Kalikar Saurabh, Jain Chirag, Vasimuddin Md, Misra Sanchit
Intel Labs, Bangalore, India.
Department of Computational and Data Sciences, Indian Institute of Science, Bangalore, India.
Nat Comput Sci. 2022 Feb;2(2):78-83. doi: 10.1038/s43588-022-00201-8. Epub 2022 Feb 28.

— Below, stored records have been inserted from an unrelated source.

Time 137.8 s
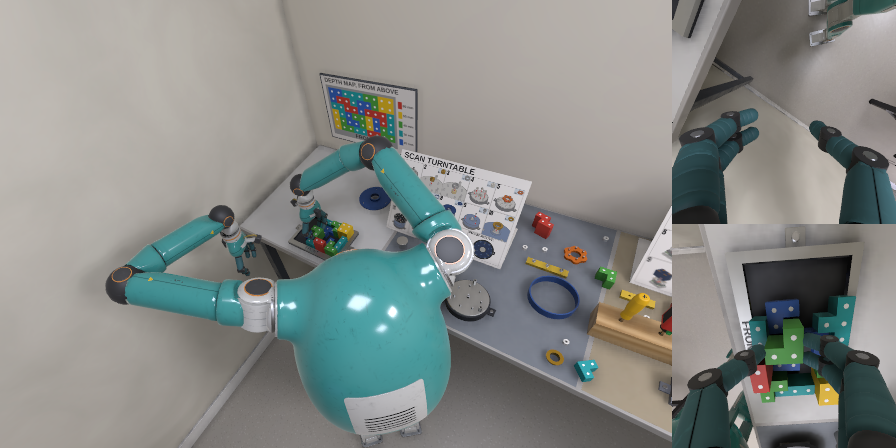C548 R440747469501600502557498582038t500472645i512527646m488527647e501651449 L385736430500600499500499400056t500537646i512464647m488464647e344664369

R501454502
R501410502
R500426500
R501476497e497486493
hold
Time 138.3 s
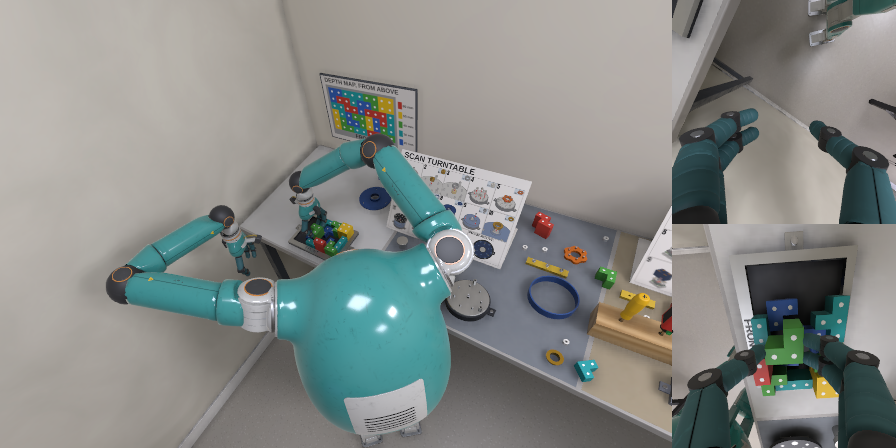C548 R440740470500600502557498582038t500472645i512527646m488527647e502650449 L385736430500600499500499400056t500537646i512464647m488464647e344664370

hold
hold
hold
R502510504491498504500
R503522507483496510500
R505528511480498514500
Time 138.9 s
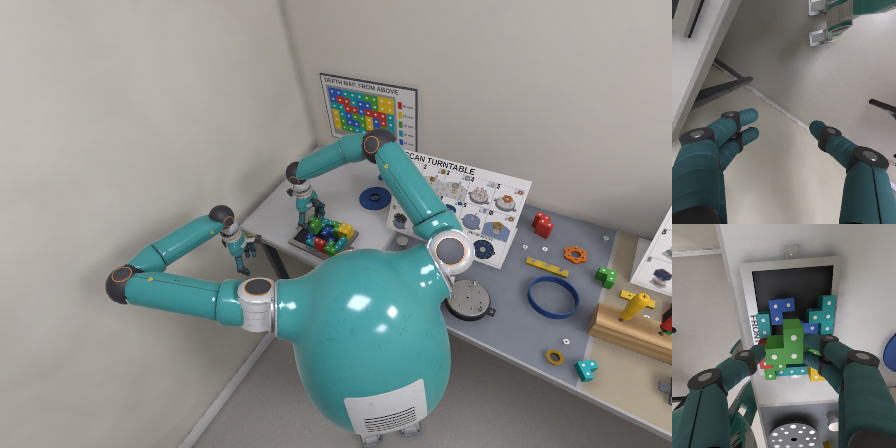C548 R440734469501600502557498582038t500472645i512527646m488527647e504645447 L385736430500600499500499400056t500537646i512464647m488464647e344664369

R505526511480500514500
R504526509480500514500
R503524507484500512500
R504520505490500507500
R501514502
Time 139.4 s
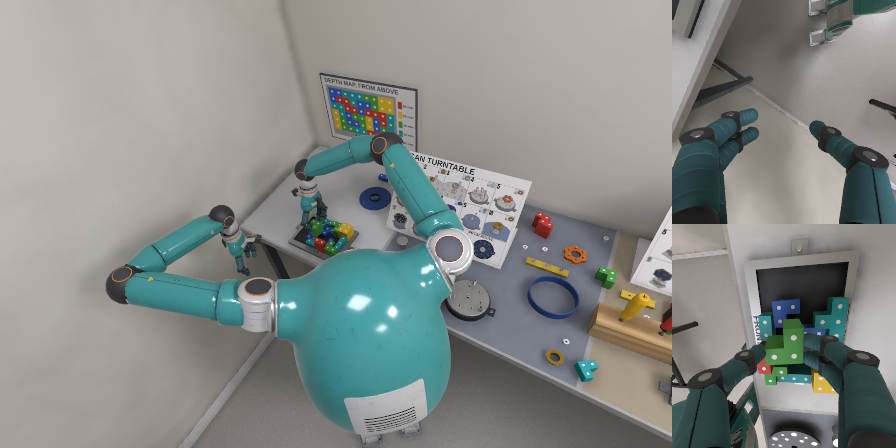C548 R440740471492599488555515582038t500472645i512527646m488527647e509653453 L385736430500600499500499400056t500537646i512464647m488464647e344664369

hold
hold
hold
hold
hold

Long-read sequencing is now routinely used at scale for genomics and transcriptomics applications. Mapping long reads or a draft genome assembly to a reference sequence is often one of the most time-consuming steps in these applications. Here we present techniques to accelerate minimap2, a widely used software for this task. We present multiple optimizations using single-instruction multiple-data parallelization, efficient cache utilization and a learned index data structure to accelerate the three main computational modules of minimap2: seeding, chaining and pairwise sequence alignment. These optimizations result in an up to 1.8-fold reduction of end-to-end mapping time of minimap2 while maintaining identical output.
长读长测序现在已在基因组学和转录组学应用中大规模常规使用。将长读长或基因组草图组装映射到参考序列通常是这些应用中最耗时的步骤之一。在此,我们展示了加速minimap2的技术,minimap2是用于此任务的广泛使用的软件。我们使用单指令多数据并行化、高效缓存利用和学习索引数据结构提出了多种优化方法,以加速minimap2的三个主要计算模块:种子比对、链接和成对序列比对。这些优化使minimap2的端到端映射时间最多减少1.8倍,同时保持输出相同。